Cyber Security Consultant

Do you strive to make a difference? Goaco is looking to build a team to continue solving problems using software and technology for our clients. We are developers at heart – and by the mind too. We thrive on challenges and live for logical thinking. Formed over a decade ago, we have built on our successes, all of whom have benefitted from their level-headed software solutions. The team is all like-minded individuals, with a drive to succeed in their own fields.

ROLE OBJECTIVE

We are seeking a highly skilled Cyber Security Consultant with a strong background in penetration testing and network security. This role is ideal for a cybersecurity professional with experience in identifying, assessing, and mitigating security risks across various platforms. The consultant will play a critical role in evaluating and strengthening our clients’ cybersecurity postures by conducting in-depth security assessments, vulnerability analysis, and developing comprehensive security strategies.

RESPONSIBILITIES

• Conduct comprehensive penetration tests, vulnerability assessments, and security audits to identify risks and ensure compliance with industry best practices.
• Provide expert recommendations and solutions to mitigate identified vulnerabilities, enhancing client systems’ security postures.
• Investigate alerts and suspicious activity to determine if an incident has occurred.
• Contain affected systems and networks to prevent the incident from spreading.
• Implement temporary measures to mitigate the impact of the incident.
• Work with other teams, such as IT and security operations, to develop and implement a containment strategy.
• Analyse incident data to determine the root cause of the incident and identify recommendations for improvement.
• Document and report incidents to the incident response team and other relevant stakeholders.
• Develop and implement security plans, policies, and training to prepare the organization to respond efficiently and effectively to cyber threats.
• Travel to various client locations when required (potential international travel) and deliver high quality solutions (e.g.
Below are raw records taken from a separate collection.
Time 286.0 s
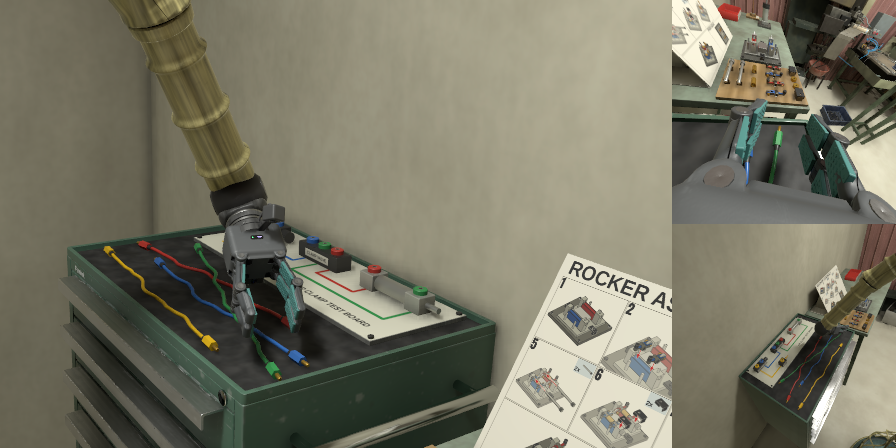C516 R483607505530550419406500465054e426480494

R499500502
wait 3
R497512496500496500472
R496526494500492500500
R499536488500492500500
OT testing or other IT services).
• Collaborate with client teams to develop, document, and implement security policies, standards, and guidelines aligned with industry standards (e.g., ISO 27001, NIST).
• Assist in the deployment, configuration, and management of security infrastructure and technologies, including firewalls, intrusion detection/prevention systems, and secure network architectures.
• Provide guidance and support on Azure security practices, leveraging expertise in Microsoft Azure security frameworks and best practices.
• Stay updated with the latest cybersecurity threats, trends, and regulatory changes, proactively advising clients on necessary adjustments to their security strategies.
• Produce detailed and accurate reports on penetration testing findings, including risk levels, remediation steps, and strategic recommendations.

EXPERIENCE:

• Minimum of 4+ years of experience in cybersecurity, specifically in penetration testing and Incident Response, vulnerability management, and risk assessment.
• Public Sector experience, ideally MOD, MOJ, Must be SC clearable.
• Proven hands-on experience with tools such as Metasploit, Burp Suite, Nessus, and Wireshark.
• Strong understanding of network protocols, firewall configurations, and secure network design.
• Proficiency in scripting languages (e.g., Python, Bash, PowerShell) to automate tasks and streamline processes.
• Hands-on experience of vulnerability assessments, Incident response, penetration testing, threat hunting and compromise assessment.
• Experience collaborating with Sales teams as a pre-sale’s cyber security consultant.
• Experience working in Energy or Construction industry projects is a plus.
• Experience in writing technical proposals along with other teams to deliver robust statement of works for client sign off.

CERTIFICATIONS:

• CCNP/CCNA is nice to have.
• CREST/OSCP is nice to have.
• Microsoft and/or other cloud providers.
• ISO 27001 Lead auditor is a nice to have.

SKILLS:

• Working knowledge of cloud security architecture, specifically within Azure (or other Cloud platforms).
• Familiarity with security frameworks and compliance standards such as NIST, GDPR, PCI-DSS, DESC ISR.
• Strong problem-solving skills, with the ability to think creatively to solve complex security challenges.

BENEFITS:

• Competitive Salary: Base salary commensurate with experience, plus performance-based incentives.
• Career Progression: Clear pathways for career development and progression within the company.
• Training & Development: Ongoing training and development opportunities to help you grow in your role.
• Supportive Culture: Join a collaborative, friendly, and ambitious team that values work-life balance.